Bone Marrow Collection and Examination
What is bone marrow and why is it important?
Bone marrow is the soft material found in the central core of many bones. Bone marrow is vitally important for the production of blood cells, specifically red blood cells, white blood cells, and platelets.
A healthy bone marrow is essential for life.
Why is bone marrow collected and examined?
Bone marrow is commonly collected and examined when abnormalities are found in the circulating blood. The most common abnormality is a persistent shortage of one of the blood cell types. This is a serious situation and may be due to a problem in the bone marrow. Examination of marrow can often provide information about the underlying cause, and may help to predict the outcome.
Bone marrow is also collected and examined to look for certain types of cancer. Some cancers start right in the cells of the bone marrow and other cancers spread to the bone marrow from elsewhere in the body. Cancer that starts in the bone marrow is sometimes called leukemia. Examination of the bone marrow helps to identify the cancer and reveals how seriously the marrow is affected.
"Bone marrow is commonly collected and examined when abnormalities
are found in the circulating blood."
Occasionally, bone marrow is collected and examined to investigate other problems such as persistent fever, unexplained weight loss, high blood calcium levels (see handout "Hypercalcemia"), and high serum protein level (see handout "Serum Protein Electrophoresis").
Can marrow be collected from any bone?
Although many bones contain marrow, samples are collected from three main sites in cats and dogs.
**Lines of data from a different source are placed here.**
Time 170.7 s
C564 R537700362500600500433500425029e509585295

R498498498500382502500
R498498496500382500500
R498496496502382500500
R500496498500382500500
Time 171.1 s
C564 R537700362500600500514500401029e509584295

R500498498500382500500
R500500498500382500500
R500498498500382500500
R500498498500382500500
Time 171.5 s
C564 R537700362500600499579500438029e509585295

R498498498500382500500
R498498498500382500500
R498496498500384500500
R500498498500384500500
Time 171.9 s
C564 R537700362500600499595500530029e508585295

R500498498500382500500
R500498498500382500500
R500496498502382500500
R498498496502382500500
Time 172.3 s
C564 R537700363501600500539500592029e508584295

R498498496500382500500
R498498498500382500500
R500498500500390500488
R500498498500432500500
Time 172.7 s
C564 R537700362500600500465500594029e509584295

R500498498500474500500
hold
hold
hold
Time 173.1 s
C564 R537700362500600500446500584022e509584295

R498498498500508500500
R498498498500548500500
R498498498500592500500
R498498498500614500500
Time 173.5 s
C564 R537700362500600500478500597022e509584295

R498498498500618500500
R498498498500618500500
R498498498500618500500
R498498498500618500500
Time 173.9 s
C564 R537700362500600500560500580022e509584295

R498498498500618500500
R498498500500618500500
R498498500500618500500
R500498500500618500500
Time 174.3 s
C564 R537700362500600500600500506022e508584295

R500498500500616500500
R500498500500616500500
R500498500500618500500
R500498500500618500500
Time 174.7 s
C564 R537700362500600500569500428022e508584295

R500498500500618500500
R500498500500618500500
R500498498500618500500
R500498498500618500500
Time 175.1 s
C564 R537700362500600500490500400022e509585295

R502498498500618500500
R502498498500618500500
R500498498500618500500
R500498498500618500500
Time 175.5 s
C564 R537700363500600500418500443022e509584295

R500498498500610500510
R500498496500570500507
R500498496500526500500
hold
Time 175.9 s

These are:
- the hip bone
- the top of the thigh bone
- the forearm below the shoulder. This site is used especially in young animals and small sized pets such as cats and toy breed dogs.
How is a bone marrow sample collected?
1. The procedure can be done with just local freezing, but sedation or light general anesthesia is typically used to reduce a pet’s stress or discomfort. The actual collection procedure includes the following steps:
- The skin is shaved, cleaned, and disinfected.
- A sterile scalpel blade is used to cut a small nick in the skin, making a small opening.
- A special bone marrow needle is passed through this opening and pushed firmly through the hard outer layer of the bone and into the marrow.
- A syringe is attached to the needle and a small amount of liquid marrow material is sucked up into the syringe. This is called a bone marrow aspirate.
- The collected material is spread in a thin layer on a glass slide and allowed to dry completely.
- The sample is stained with special dyes and studied under a microscope.
2. Often, a tiny piece of solid bone marrow is collected at the same time as the marrow aspirate. This solid piece of marrow is a tiny cylinder of tissue about ¼” long, and is called a core biopsy. It is placed in preservative and sent to a veterinary reference laboratory where it is examined under a microscope.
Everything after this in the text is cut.